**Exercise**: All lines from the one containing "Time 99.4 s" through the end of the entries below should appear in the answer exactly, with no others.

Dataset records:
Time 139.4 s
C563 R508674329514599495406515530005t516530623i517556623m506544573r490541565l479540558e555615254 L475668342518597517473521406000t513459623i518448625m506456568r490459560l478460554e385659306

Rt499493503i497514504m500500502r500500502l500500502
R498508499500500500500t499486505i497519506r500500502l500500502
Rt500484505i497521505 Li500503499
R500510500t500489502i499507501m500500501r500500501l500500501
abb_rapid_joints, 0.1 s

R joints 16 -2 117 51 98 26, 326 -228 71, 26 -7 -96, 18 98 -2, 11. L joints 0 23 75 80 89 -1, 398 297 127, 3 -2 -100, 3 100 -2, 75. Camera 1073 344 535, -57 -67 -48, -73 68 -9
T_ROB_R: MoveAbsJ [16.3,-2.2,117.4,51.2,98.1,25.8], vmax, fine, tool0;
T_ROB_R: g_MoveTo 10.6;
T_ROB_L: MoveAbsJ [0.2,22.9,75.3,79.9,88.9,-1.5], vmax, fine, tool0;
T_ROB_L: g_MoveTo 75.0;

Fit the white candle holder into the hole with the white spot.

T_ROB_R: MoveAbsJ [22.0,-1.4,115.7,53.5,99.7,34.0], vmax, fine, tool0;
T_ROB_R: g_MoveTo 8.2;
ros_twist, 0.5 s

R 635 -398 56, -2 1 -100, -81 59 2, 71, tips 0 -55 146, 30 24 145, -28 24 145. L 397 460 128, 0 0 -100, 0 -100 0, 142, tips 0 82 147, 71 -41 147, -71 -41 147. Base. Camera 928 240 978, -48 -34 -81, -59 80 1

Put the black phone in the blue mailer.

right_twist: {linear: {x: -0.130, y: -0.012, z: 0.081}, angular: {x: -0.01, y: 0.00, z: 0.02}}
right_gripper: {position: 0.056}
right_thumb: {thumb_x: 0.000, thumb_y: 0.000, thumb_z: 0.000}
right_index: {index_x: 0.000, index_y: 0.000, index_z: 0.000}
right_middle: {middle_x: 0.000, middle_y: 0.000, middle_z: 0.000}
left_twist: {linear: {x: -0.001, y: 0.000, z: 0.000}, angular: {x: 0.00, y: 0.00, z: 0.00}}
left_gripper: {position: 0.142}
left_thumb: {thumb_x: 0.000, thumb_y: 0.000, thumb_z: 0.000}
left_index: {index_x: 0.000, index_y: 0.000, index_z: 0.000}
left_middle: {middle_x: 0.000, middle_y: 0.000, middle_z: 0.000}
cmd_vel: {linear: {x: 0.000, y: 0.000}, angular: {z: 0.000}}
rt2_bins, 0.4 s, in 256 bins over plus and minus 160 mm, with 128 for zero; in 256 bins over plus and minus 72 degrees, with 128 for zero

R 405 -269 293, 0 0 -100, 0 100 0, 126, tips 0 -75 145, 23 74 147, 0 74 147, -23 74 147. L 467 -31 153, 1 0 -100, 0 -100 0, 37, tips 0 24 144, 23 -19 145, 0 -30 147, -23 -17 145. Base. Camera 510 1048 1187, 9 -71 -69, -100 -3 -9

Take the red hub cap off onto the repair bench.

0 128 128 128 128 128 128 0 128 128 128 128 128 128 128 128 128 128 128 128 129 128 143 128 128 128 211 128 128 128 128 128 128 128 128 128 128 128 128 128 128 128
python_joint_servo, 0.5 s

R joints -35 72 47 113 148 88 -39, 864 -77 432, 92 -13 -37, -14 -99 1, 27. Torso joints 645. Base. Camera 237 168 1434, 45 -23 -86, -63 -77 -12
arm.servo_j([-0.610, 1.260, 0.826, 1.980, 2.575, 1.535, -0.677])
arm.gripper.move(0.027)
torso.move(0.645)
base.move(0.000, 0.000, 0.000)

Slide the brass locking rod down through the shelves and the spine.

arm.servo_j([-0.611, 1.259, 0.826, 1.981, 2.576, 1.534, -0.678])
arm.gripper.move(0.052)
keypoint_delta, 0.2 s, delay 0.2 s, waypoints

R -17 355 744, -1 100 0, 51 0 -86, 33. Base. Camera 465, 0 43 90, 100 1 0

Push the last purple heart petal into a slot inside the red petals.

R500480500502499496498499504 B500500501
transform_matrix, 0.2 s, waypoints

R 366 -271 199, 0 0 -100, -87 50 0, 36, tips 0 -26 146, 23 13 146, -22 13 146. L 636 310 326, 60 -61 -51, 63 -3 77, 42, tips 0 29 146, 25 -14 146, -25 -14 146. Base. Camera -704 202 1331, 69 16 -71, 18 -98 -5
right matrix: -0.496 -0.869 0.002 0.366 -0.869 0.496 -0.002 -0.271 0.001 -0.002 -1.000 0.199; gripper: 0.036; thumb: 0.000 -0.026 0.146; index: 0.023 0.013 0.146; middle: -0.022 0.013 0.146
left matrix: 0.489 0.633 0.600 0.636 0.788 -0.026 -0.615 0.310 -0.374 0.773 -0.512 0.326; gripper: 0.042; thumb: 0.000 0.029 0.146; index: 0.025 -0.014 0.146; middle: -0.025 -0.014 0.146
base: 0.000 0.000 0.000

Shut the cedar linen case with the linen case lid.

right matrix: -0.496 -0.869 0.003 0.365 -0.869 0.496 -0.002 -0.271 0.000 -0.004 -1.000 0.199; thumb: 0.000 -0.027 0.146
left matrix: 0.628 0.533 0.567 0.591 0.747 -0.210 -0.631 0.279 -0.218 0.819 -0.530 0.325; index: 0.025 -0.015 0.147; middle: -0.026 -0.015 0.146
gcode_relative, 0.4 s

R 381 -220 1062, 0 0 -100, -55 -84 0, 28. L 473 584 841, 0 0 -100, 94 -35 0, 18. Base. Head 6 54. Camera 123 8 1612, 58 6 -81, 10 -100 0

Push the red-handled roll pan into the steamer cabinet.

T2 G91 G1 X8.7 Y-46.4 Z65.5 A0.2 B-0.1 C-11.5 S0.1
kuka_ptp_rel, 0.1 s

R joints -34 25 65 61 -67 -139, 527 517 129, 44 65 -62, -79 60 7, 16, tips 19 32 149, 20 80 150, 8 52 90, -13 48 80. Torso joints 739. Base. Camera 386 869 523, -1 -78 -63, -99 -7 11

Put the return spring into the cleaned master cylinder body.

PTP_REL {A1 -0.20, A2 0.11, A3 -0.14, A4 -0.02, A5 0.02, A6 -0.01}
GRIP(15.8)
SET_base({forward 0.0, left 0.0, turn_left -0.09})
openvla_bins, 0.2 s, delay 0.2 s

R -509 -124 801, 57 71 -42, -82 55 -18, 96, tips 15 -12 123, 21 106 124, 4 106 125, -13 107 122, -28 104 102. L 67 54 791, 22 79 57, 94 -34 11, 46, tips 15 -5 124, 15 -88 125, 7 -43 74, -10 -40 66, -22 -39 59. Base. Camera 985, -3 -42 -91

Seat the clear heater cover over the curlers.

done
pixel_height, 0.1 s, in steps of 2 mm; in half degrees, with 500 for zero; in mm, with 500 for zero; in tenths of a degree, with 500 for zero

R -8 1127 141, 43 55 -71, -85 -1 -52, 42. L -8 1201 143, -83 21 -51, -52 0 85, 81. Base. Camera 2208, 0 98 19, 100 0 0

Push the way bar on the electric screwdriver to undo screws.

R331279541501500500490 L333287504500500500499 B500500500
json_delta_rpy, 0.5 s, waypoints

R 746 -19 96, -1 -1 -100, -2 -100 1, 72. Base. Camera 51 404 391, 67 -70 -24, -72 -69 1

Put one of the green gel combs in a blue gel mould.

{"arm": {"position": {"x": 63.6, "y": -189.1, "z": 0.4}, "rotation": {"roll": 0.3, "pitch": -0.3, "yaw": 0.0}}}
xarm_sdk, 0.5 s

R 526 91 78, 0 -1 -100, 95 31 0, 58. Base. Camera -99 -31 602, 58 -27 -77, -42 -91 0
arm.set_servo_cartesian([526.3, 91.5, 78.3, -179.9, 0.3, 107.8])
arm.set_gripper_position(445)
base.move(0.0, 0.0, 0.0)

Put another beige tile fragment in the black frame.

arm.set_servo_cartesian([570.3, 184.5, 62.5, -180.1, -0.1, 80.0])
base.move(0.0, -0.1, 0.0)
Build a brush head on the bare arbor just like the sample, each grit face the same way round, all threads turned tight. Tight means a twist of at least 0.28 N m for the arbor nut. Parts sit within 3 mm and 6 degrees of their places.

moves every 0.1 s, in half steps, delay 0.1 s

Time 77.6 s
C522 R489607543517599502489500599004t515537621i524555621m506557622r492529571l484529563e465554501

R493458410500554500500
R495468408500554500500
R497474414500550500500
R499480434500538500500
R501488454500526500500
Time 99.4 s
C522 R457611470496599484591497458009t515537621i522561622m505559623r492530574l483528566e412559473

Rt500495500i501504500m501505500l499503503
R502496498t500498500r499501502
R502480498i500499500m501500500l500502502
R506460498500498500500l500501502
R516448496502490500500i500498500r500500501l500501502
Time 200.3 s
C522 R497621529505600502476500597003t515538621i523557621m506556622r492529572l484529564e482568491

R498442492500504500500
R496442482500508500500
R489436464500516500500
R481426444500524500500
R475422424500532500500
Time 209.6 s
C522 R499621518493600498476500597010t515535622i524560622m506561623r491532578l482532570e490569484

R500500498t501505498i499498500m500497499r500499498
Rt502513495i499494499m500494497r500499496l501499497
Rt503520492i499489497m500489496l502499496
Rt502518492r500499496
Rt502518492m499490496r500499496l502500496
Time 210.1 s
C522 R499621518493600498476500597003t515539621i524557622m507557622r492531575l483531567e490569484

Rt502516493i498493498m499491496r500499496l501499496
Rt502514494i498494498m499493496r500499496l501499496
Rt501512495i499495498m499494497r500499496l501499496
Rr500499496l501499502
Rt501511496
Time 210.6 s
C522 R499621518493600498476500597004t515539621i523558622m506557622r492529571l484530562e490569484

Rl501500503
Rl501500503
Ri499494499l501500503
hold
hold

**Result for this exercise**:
Time 99.4 s
C522 R457611470496599484591497458009t515537621i522561622m505559623r492530574l483528566e412559473

Rt500495500i501504500m501505500l499503503
R502496498t500498500r499501502
R502480498i500499500m501500500l500502502
R506460498500498500500l500501502
R516448496502490500500i500498500r500500501l500501502
Time 200.3 s
C522 R497621529505600502476500597003t515538621i523557621m506556622r492529572l484529564e482568491

R498442492500504500500
R496442482500508500500
R489436464500516500500
R481426444500524500500
R475422424500532500500
Time 209.6 s
C522 R499621518493600498476500597010t515535622i524560622m506561623r491532578l482532570e490569484

R500500498t501505498i499498500m500497499r500499498
Rt502513495i499494499m500494497r500499496l501499497
Rt503520492i499489497m500489496l502499496
Rt502518492r500499496
Rt502518492m499490496r500499496l502500496
Time 210.1 s
C522 R499621518493600498476500597003t515539621i524557622m507557622r492531575l483531567e490569484

Rt502516493i498493498m499491496r500499496l501499496
Rt502514494i498494498m499493496r500499496l501499496
Rt501512495i499495498m499494497r500499496l501499496
Rr500499496l501499502
Rt501511496
Time 210.6 s
C522 R499621518493600498476500597004t515539621i523558622m506557622r492529571l484530562e490569484

Rl501500503
Rl501500503
Ri499494499l501500503
hold
hold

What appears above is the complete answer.